Have been wrecking my brains for the last 5 days trying to configure wht i could have entered it as ...and the genius that i am, in order to make it more secure and confuse hackers(who if ever got jobless and had nothin better to do in life decided to choose my account to hack in all the world)put in some random birthdate and typed in some rubbish for the answer to my secret question...yeah yeah i know i am suffering from delusions of grandeur which suddenly make me feel im the most important person in the universe and that my emails and contacts require utmost security from being invaded by mere mortals who invest their lifetime earnings in getting professional hackers to hack into my account and get the "ohh soo valuable" information which could possibly make them the richest people on earth...sob sob!!wwwaaaahh!! :(( i HATEEE myself...what was i thinkin to do something like tht---put in a ultra secure password, a random security answer and birthdate and thn being the only person to forget all of it.
And here i am left sulking and cursing the evil eye who cast a wicked spell on my ever so reliable memory which i took great pride in bragging about :((...have tried contacting yahoo services and have actually got replies telling me to forget bout my id's , create a new account and start life afresh...sob! how mean can they get??
My family instead of consoling me had a hearty laugh whn i confided in them and spilled out my woes ...hmpf!!and my so called friends are passing mean comments on not being able to believe my stupidity and how i keep breaking my own record at it each time...hmpf!! RIGHT! with friends like these, who needs enemies?? boohoo!!

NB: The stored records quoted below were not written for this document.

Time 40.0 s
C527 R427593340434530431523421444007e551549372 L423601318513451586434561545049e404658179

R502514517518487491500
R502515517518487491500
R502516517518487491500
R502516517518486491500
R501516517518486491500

5 days of long struggle, brain wrecking, cribbing, fuming, fretting, contacting friends and asking them if they can find someone to hack my account, and receiving sorry replies like yahoo is soo universally secure, i remain irritated cribbing about these so called techno savvy, computer geeky,and just-give-me-a-minute-and-il'l-solve-any-problem-for-u smartass friends of mine, swearing to never ever awe and envy them whn they boast about knowing to hack and crack any damn account in the world..hmpf!! HORSECRAP!!
"oh great hackers of the universe...where art thou , whn i need u the most??" :((

I HEREBY HUMBLY ACCEPT DEFEAT FROM THE SECURITY OF THE YAHOO NETWORK AND THE INSECURITY OF MY WRETCHED UNRELIABLE MEMORY...HALLLPPPP!!!